Previous research by UNICEF and the Statistical Office of Montenegro has shown that the Roma community is much less likely to refuse vaccinations compared to the majority population. Thus, with a proactive campaign on the ground among Roma, a higher vaccination rate against Covid-19 can be achieved.
An intensive door-to-door campaign in Montenegro would give Roma facilitators an important role.
“As part of the development of the Action Plan for the Implementation of the Strategy for Social Inclusion of Roma and Egyptians in Montenegro 2021-2025, the Ministry of Health has launched an initiative to increase the number of Roma mediators, who have proved crucial in the implementation of all public health initiatives in municipalities and health centres,” said representatives of the Institute of Public Health.

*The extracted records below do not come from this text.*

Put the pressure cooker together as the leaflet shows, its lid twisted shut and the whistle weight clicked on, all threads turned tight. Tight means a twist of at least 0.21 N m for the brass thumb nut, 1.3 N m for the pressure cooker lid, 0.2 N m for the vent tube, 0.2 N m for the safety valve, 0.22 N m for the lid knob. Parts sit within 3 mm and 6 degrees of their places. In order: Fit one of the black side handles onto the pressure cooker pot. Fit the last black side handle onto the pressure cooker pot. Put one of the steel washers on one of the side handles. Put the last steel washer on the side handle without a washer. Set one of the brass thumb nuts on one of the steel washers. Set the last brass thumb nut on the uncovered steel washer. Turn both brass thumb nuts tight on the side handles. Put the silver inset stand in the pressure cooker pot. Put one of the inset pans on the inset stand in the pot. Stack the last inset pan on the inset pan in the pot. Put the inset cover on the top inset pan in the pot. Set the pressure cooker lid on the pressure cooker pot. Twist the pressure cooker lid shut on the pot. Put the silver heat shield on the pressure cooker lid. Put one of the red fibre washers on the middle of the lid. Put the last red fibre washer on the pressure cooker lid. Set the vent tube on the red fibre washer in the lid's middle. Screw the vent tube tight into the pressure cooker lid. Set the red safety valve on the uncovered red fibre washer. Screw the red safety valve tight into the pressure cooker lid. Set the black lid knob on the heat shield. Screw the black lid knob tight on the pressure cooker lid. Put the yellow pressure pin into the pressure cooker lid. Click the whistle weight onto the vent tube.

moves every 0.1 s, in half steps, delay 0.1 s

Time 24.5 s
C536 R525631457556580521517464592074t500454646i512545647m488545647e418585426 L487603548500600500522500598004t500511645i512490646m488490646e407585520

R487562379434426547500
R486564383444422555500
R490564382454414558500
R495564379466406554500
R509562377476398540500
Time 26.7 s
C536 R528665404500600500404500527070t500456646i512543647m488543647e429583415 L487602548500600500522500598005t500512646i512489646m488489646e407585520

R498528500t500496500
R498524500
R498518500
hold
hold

The openness with which the Ministry of Health has proceeded so far is commendable and shows the government’s efforts to find a place for these nowhere people.
Nevenka Kapičić is a Project Coordinator at the Roma youth organisation Walk with us - Phiren Amenca. They are based in Podgorica and work with Roma communities on education, employment, legal status, social inclusion and housing. Andrija Đukanović holds a PhD in sociology. Postgraduate student at the University of Donja Gorica, majoring in International Relations. Since 2007 he has been active in the civil sector in projects and programmes for the social inclusion of the Roma population in Montenegrin society.